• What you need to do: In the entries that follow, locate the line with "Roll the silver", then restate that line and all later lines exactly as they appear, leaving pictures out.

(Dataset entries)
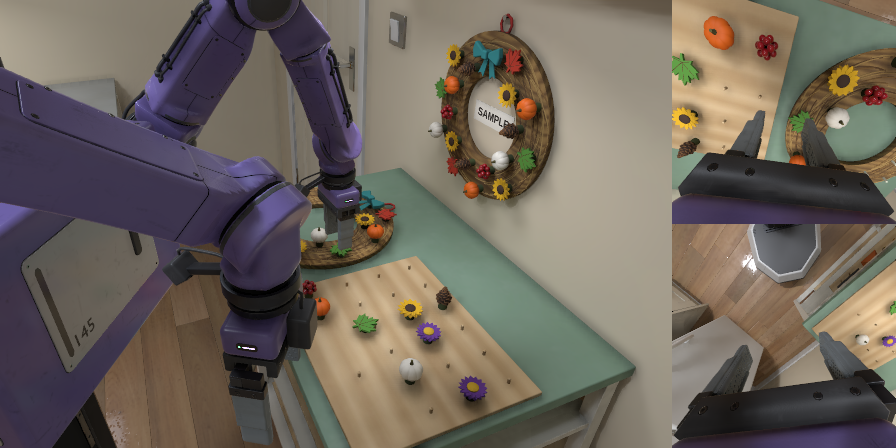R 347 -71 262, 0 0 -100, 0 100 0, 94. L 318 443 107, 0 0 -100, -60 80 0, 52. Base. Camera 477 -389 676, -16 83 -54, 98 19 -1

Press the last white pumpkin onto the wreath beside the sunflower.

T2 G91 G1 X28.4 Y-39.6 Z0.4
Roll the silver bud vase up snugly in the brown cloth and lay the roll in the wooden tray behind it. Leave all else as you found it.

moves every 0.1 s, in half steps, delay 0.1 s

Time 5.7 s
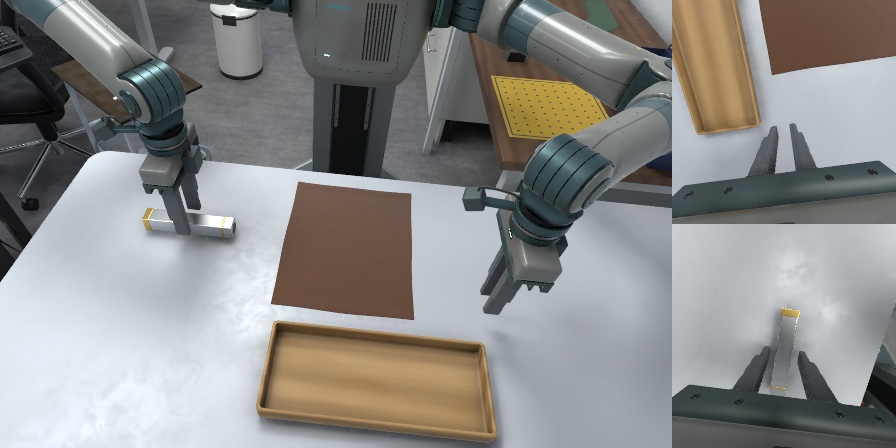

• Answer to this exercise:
Roll the silver bud vase up snugly in the brown cloth and lay the roll in the wooden tray behind it. Leave all else as you found it.

moves every 0.1 s, in half steps, delay 0.1 s

Time 5.7 s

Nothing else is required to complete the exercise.